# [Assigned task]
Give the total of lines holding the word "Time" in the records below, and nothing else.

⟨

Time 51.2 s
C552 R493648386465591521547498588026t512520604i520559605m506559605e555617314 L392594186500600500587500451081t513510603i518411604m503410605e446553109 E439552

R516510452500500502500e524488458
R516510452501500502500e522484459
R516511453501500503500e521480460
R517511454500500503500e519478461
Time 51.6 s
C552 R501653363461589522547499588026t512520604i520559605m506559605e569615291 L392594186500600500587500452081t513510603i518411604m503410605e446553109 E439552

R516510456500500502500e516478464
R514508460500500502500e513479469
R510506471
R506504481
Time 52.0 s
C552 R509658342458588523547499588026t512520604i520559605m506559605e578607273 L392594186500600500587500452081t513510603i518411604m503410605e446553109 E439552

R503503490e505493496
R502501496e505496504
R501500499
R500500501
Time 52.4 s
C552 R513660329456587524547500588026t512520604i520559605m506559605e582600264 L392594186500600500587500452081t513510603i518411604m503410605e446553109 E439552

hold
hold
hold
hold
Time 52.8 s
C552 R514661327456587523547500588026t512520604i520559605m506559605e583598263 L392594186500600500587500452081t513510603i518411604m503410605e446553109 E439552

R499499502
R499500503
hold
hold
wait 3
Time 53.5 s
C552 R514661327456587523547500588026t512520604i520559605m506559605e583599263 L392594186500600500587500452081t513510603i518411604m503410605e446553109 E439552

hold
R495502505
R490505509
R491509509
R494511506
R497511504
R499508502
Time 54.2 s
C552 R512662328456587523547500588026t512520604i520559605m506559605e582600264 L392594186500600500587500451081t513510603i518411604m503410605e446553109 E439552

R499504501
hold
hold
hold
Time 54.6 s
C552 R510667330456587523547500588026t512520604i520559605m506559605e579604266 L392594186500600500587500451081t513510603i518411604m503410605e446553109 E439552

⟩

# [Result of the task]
8